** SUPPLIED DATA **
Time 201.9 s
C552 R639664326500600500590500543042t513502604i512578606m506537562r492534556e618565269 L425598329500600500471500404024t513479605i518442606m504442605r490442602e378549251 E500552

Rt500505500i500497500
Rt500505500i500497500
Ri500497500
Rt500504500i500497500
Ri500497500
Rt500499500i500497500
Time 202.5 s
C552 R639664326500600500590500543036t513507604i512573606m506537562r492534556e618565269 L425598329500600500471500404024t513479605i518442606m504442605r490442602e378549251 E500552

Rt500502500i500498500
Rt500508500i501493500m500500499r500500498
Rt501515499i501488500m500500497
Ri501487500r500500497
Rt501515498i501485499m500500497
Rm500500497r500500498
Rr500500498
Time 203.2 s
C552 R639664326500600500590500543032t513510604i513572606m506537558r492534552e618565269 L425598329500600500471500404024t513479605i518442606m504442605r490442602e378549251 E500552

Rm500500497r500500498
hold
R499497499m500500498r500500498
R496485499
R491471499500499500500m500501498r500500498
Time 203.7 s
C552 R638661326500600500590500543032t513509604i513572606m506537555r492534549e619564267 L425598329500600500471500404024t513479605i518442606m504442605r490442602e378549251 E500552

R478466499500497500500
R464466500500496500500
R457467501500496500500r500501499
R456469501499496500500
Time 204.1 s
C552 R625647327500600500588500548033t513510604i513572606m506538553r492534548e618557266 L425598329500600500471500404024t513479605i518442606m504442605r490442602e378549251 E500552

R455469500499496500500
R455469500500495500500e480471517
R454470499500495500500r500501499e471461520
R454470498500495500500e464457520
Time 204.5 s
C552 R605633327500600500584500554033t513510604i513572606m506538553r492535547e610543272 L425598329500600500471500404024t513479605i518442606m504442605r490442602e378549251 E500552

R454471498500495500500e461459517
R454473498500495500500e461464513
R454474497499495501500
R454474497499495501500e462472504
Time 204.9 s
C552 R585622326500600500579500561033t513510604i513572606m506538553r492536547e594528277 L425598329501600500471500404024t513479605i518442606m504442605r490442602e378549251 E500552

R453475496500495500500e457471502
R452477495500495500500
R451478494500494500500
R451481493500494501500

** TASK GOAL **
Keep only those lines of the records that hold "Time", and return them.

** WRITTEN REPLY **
Time 201.9 s
Time 202.5 s
Time 203.2 s
Time 203.7 s
Time 204.1 s
Time 204.5 s
Time 204.9 s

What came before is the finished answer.